We aim to make sure that all the kit we use is to the highest standards. We are equipped with satellite telephones, quality high altitude tents and high altitude stoves, full safety equipment. For our base camps, we have comfortable, heated dining tents with tables and chairs, where our cooks prepare fresh food and hot drinks at least 3 times a day. Let us know about any food intolerance or allergies in advance and we will do our best to accommodate them.

Either the reviews are pending or there are no reviews at all!


1 2 3 4 5

You will get to know your guides in person on the training course. Mark is the main guide on most expeditions, but he has teamed up with a handful of other guides who form part of the Exped team. All of our guides are capable and dedicated. They have the right attitude – both towards reaching the goal and towards their expedition teams. We strive for safety and mutual support in our teams, as well as having a bit of banter. All of us love adventure, but most of all we want to pass on our knowledge, share amazing experiences, and inspire others to be ambitious.

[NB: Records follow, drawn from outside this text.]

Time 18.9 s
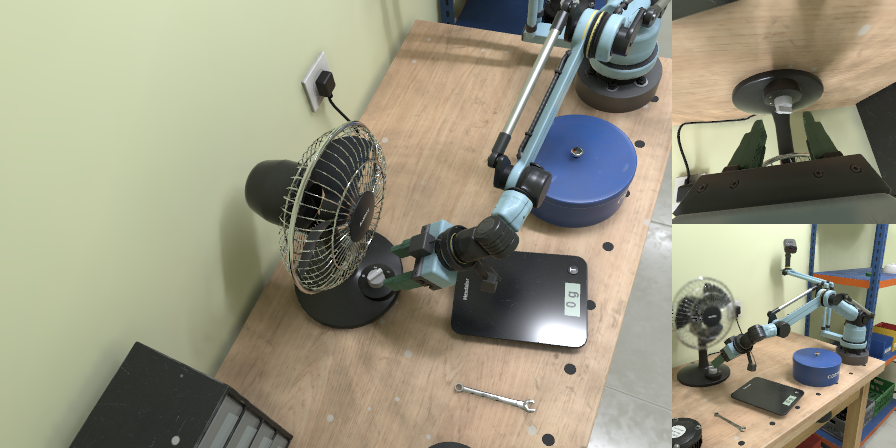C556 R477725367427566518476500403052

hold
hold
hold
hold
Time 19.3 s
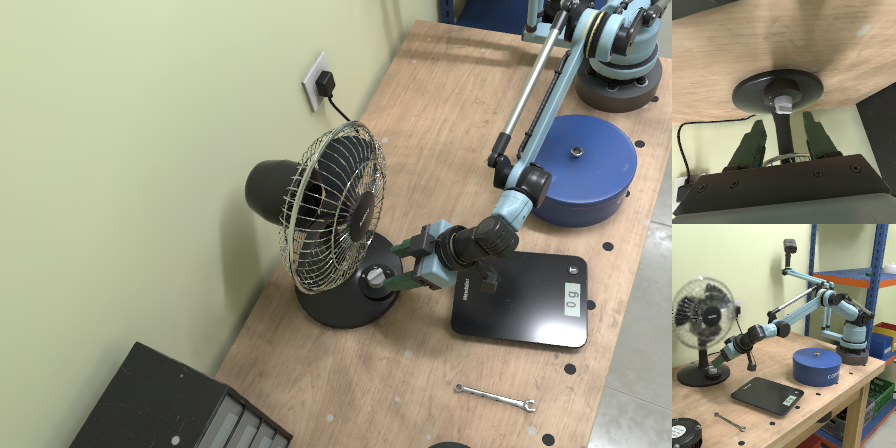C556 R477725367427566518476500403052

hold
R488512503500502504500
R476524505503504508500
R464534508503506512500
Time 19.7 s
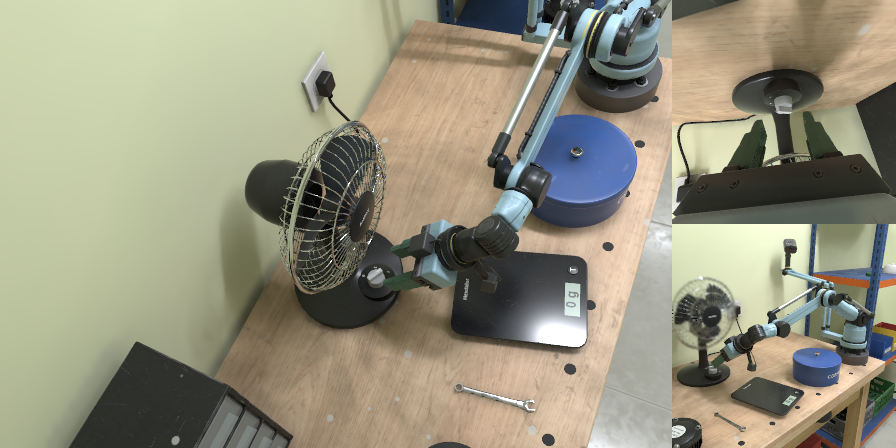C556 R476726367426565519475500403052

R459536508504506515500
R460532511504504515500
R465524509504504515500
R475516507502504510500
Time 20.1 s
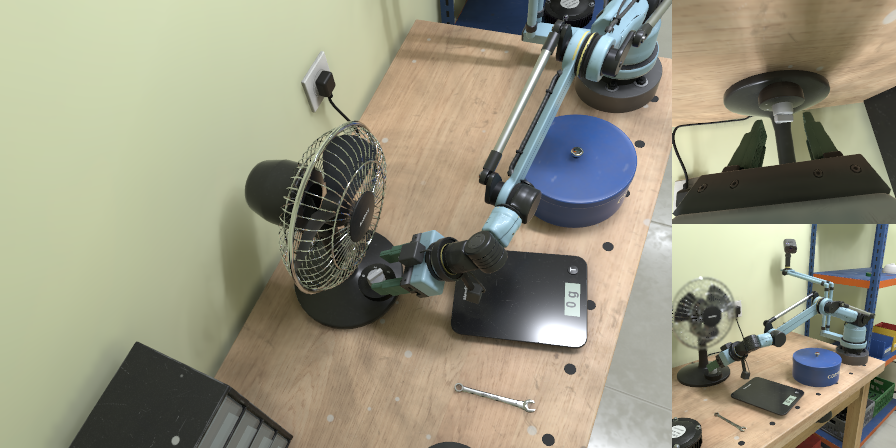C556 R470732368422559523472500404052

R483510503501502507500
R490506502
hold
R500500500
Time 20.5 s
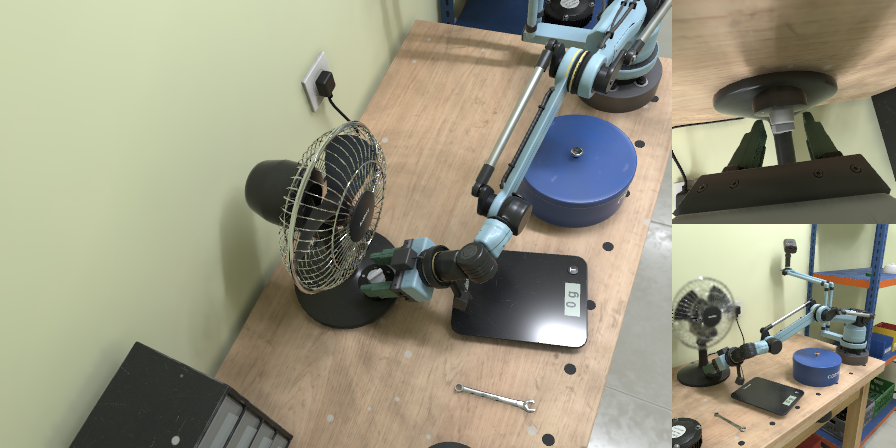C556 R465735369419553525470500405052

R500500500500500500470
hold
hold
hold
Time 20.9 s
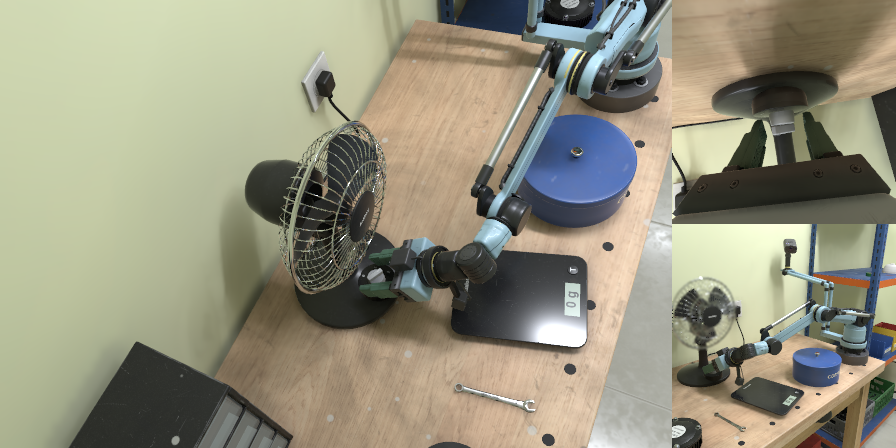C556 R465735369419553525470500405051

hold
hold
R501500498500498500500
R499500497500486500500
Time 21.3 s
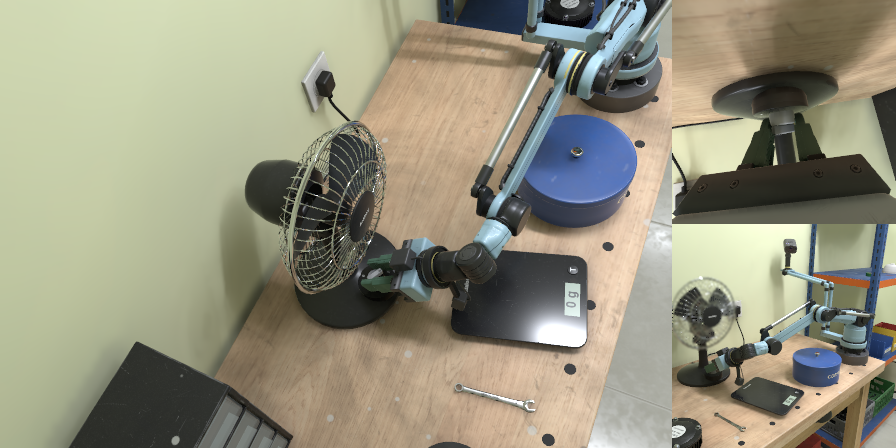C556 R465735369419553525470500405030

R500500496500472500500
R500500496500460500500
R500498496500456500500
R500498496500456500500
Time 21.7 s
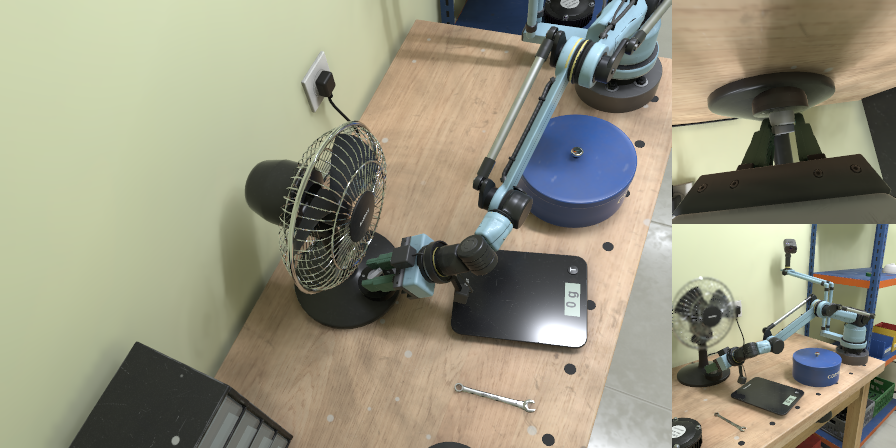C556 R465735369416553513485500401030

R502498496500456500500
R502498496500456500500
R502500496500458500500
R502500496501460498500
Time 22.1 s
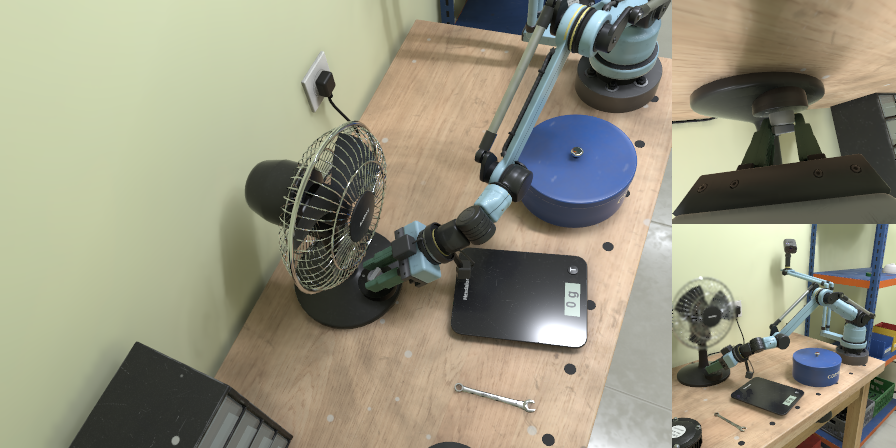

Mark is the director of Exped Adventure and the head guide on many of our expeditions. Mark is a highly experienced Expedition Leader and Mountaineering Instructor with over 20 years of mountaineering experience. Mark grew up in the English Lake District and has been climbing, running, and walking in the mountains all over the world since he was a small child. He knows the Lake District, North Wales,Scotland and the Peak District like the back of his hand.

Mark has led a variety of expeditions to the far corners of the globe. He specialises in technical mountaineering and remote trekking expeditions. Mark grew up in the English Lake District and knows the area inside out.

Mark has put up new routes in the Lake District, Scotland, and Kenya. Climbing in all disciplines remains his passion.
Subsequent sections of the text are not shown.